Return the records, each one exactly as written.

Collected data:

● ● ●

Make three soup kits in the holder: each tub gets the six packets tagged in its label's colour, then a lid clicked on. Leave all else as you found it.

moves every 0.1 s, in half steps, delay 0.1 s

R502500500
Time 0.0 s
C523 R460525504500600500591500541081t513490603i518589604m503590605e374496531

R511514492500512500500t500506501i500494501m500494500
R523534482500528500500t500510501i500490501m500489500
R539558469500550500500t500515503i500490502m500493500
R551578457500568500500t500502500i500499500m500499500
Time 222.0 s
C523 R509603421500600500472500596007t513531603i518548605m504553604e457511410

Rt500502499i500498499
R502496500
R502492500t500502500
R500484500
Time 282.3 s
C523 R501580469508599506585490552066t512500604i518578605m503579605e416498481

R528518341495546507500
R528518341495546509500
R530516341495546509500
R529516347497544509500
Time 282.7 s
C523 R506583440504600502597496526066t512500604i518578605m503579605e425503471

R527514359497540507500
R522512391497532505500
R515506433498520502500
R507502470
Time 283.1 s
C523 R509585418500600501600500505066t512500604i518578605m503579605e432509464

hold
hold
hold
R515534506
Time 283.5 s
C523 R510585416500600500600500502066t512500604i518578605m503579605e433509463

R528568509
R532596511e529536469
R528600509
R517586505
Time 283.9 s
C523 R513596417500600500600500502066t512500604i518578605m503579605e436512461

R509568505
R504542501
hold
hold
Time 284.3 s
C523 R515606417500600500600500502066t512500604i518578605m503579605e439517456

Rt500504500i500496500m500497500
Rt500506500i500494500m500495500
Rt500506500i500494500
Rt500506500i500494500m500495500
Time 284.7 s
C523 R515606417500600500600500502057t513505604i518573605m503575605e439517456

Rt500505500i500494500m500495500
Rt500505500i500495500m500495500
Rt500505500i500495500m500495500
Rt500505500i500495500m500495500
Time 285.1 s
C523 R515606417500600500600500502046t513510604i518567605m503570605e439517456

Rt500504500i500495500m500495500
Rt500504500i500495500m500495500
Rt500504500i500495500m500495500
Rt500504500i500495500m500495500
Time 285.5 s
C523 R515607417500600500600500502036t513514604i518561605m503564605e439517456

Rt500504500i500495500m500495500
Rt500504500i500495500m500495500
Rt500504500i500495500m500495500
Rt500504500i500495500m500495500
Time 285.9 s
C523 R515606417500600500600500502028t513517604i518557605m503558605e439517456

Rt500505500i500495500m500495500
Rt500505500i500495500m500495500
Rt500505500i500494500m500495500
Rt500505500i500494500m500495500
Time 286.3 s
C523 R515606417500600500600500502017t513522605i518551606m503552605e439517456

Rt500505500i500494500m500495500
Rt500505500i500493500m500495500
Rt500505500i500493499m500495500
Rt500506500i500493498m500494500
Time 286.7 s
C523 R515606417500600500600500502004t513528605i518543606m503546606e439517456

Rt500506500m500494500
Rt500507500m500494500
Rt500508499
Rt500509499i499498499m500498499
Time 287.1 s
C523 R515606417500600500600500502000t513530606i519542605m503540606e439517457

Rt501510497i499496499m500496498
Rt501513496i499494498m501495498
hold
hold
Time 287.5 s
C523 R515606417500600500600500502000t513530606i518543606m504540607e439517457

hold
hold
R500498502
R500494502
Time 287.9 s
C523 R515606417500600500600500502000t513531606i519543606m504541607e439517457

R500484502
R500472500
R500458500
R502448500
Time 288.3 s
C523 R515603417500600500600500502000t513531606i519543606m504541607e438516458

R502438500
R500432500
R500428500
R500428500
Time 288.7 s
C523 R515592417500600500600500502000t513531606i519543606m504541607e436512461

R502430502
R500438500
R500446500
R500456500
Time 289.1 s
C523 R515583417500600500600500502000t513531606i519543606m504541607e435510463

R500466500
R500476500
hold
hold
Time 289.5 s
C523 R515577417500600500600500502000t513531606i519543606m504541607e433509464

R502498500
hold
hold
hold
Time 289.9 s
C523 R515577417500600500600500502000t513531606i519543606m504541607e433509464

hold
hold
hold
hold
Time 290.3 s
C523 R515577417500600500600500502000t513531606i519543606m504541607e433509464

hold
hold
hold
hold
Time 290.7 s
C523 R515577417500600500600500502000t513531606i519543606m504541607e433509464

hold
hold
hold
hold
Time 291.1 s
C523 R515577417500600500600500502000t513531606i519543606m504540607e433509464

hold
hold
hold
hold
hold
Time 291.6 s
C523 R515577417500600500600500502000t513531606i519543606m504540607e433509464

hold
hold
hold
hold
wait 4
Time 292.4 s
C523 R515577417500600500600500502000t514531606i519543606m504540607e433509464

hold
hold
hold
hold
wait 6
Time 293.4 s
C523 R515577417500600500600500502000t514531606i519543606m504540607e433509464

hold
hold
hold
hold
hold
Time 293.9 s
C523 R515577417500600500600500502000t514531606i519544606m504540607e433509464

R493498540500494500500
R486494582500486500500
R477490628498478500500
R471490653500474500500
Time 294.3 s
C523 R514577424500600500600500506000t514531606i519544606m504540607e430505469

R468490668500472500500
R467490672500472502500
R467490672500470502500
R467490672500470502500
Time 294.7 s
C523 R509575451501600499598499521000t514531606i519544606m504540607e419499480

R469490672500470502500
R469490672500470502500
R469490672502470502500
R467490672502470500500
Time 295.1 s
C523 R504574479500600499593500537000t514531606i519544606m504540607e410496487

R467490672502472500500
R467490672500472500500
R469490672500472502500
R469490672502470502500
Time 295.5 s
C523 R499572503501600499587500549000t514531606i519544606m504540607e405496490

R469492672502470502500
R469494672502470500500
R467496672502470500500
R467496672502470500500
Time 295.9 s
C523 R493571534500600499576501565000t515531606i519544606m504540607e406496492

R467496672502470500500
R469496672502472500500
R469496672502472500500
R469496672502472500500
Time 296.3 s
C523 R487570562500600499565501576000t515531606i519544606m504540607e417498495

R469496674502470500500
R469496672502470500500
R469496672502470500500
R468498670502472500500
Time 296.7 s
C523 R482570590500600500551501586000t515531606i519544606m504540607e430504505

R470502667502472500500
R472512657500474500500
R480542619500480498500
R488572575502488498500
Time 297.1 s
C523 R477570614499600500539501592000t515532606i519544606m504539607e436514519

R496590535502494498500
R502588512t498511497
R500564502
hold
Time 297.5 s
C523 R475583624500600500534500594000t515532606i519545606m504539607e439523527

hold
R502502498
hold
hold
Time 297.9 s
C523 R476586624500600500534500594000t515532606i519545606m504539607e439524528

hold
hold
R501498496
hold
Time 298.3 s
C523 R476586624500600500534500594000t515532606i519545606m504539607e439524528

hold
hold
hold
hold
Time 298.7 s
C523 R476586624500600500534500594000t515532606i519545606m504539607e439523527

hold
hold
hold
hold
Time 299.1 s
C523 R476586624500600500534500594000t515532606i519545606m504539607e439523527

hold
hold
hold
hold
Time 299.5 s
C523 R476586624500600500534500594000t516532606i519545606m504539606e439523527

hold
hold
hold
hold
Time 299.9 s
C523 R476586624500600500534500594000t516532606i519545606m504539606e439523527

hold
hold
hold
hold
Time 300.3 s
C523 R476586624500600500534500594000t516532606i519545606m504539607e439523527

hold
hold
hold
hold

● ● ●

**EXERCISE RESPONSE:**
Make three soup kits in the holder: each tub gets the six packets tagged in its label's colour, then a lid clicked on. Leave all else as you found it.

moves every 0.1 s, in half steps, delay 0.1 s

R502500500
Time 0.0 s
C523 R460525504500600500591500541081t513490603i518589604m503590605e374496531

R511514492500512500500t500506501i500494501m500494500
R523534482500528500500t500510501i500490501m500489500
R539558469500550500500t500515503i500490502m500493500
R551578457500568500500t500502500i500499500m500499500
Time 222.0 s
C523 R509603421500600500472500596007t513531603i518548605m504553604e457511410

Rt500502499i500498499
R502496500
R502492500t500502500
R500484500
Time 282.3 s
C523 R501580469508599506585490552066t512500604i518578605m503579605e416498481

R528518341495546507500
R528518341495546509500
R530516341495546509500
R529516347497544509500
Time 282.7 s
C523 R506583440504600502597496526066t512500604i518578605m503579605e425503471

R527514359497540507500
R522512391497532505500
R515506433498520502500
R507502470
Time 283.1 s
C523 R509585418500600501600500505066t512500604i518578605m503579605e432509464

hold
hold
hold
R515534506
Time 283.5 s
C523 R510585416500600500600500502066t512500604i518578605m503579605e433509463

R528568509
R532596511e529536469
R528600509
R517586505
Time 283.9 s
C523 R513596417500600500600500502066t512500604i518578605m503579605e436512461

R509568505
R504542501
hold
hold
Time 284.3 s
C523 R515606417500600500600500502066t512500604i518578605m503579605e439517456

Rt500504500i500496500m500497500
Rt500506500i500494500m500495500
Rt500506500i500494500
Rt500506500i500494500m500495500
Time 284.7 s
C523 R515606417500600500600500502057t513505604i518573605m503575605e439517456

Rt500505500i500494500m500495500
Rt500505500i500495500m500495500
Rt500505500i500495500m500495500
Rt500505500i500495500m500495500
Time 285.1 s
C523 R515606417500600500600500502046t513510604i518567605m503570605e439517456

Rt500504500i500495500m500495500
Rt500504500i500495500m500495500
Rt500504500i500495500m500495500
Rt500504500i500495500m500495500
Time 285.5 s
C523 R515607417500600500600500502036t513514604i518561605m503564605e439517456

Rt500504500i500495500m500495500
Rt500504500i500495500m500495500
Rt500504500i500495500m500495500
Rt500504500i500495500m500495500
Time 285.9 s
C523 R515606417500600500600500502028t513517604i518557605m503558605e439517456

Rt500505500i500495500m500495500
Rt500505500i500495500m500495500
Rt500505500i500494500m500495500
Rt500505500i500494500m500495500
Time 286.3 s
C523 R515606417500600500600500502017t513522605i518551606m503552605e439517456

Rt500505500i500494500m500495500
Rt500505500i500493500m500495500
Rt500505500i500493499m500495500
Rt500506500i500493498m500494500
Time 286.7 s
C523 R515606417500600500600500502004t513528605i518543606m503546606e439517456

Rt500506500m500494500
Rt500507500m500494500
Rt500508499
Rt500509499i499498499m500498499
Time 287.1 s
C523 R515606417500600500600500502000t513530606i519542605m503540606e439517457

Rt501510497i499496499m500496498
Rt501513496i499494498m501495498
hold
hold
Time 287.5 s
C523 R515606417500600500600500502000t513530606i518543606m504540607e439517457

hold
hold
R500498502
R500494502
Time 287.9 s
C523 R515606417500600500600500502000t513531606i519543606m504541607e439517457

R500484502
R500472500
R500458500
R502448500
Time 288.3 s
C523 R515603417500600500600500502000t513531606i519543606m504541607e438516458

R502438500
R500432500
R500428500
R500428500
Time 288.7 s
C523 R515592417500600500600500502000t513531606i519543606m504541607e436512461

R502430502
R500438500
R500446500
R500456500
Time 289.1 s
C523 R515583417500600500600500502000t513531606i519543606m504541607e435510463

R500466500
R500476500
hold
hold
Time 289.5 s
C523 R515577417500600500600500502000t513531606i519543606m504541607e433509464

R502498500
hold
hold
hold
Time 289.9 s
C523 R515577417500600500600500502000t513531606i519543606m504541607e433509464

hold
hold
hold
hold
Time 290.3 s
C523 R515577417500600500600500502000t513531606i519543606m504541607e433509464

hold
hold
hold
hold
Time 290.7 s
C523 R515577417500600500600500502000t513531606i519543606m504541607e433509464

hold
hold
hold
hold
Time 291.1 s
C523 R515577417500600500600500502000t513531606i519543606m504540607e433509464

hold
hold
hold
hold
hold
Time 291.6 s
C523 R515577417500600500600500502000t513531606i519543606m504540607e433509464

hold
hold
hold
hold
wait 4
Time 292.4 s
C523 R515577417500600500600500502000t514531606i519543606m504540607e433509464

hold
hold
hold
hold
wait 6
Time 293.4 s
C523 R515577417500600500600500502000t514531606i519543606m504540607e433509464

hold
hold
hold
hold
hold
Time 293.9 s
C523 R515577417500600500600500502000t514531606i519544606m504540607e433509464

R493498540500494500500
R486494582500486500500
R477490628498478500500
R471490653500474500500
Time 294.3 s
C523 R514577424500600500600500506000t514531606i519544606m504540607e430505469

R468490668500472500500
R467490672500472502500
R467490672500470502500
R467490672500470502500
Time 294.7 s
C523 R509575451501600499598499521000t514531606i519544606m504540607e419499480

R469490672500470502500
R469490672500470502500
R469490672502470502500
R467490672502470500500
Time 295.1 s
C523 R504574479500600499593500537000t514531606i519544606m504540607e410496487

R467490672502472500500
R467490672500472500500
R469490672500472502500
R469490672502470502500
Time 295.5 s
C523 R499572503501600499587500549000t514531606i519544606m504540607e405496490

R469492672502470502500
R469494672502470500500
R467496672502470500500
R467496672502470500500
Time 295.9 s
C523 R493571534500600499576501565000t515531606i519544606m504540607e406496492

R467496672502470500500
R469496672502472500500
R469496672502472500500
R469496672502472500500
Time 296.3 s
C523 R487570562500600499565501576000t515531606i519544606m504540607e417498495

R469496674502470500500
R469496672502470500500
R469496672502470500500
R468498670502472500500
Time 296.7 s
C523 R482570590500600500551501586000t515531606i519544606m504540607e430504505

R470502667502472500500
R472512657500474500500
R480542619500480498500
R488572575502488498500
Time 297.1 s
C523 R477570614499600500539501592000t515532606i519544606m504539607e436514519

R496590535502494498500
R502588512t498511497
R500564502
hold
Time 297.5 s
C523 R475583624500600500534500594000t515532606i519545606m504539607e439523527

hold
R502502498
hold
hold
Time 297.9 s
C523 R476586624500600500534500594000t515532606i519545606m504539607e439524528

hold
hold
R501498496
hold
Time 298.3 s
C523 R476586624500600500534500594000t515532606i519545606m504539607e439524528

hold
hold
hold
hold
Time 298.7 s
C523 R476586624500600500534500594000t515532606i519545606m504539607e439523527

hold
hold
hold
hold
Time 299.1 s
C523 R476586624500600500534500594000t515532606i519545606m504539607e439523527

hold
hold
hold
hold
Time 299.5 s
C523 R476586624500600500534500594000t516532606i519545606m504539606e439523527

hold
hold
hold
hold
Time 299.9 s
C523 R476586624500600500534500594000t516532606i519545606m504539606e439523527

hold
hold
hold
hold
Time 300.3 s
C523 R476586624500600500534500594000t516532606i519545606m504539607e439523527

hold
hold
hold
hold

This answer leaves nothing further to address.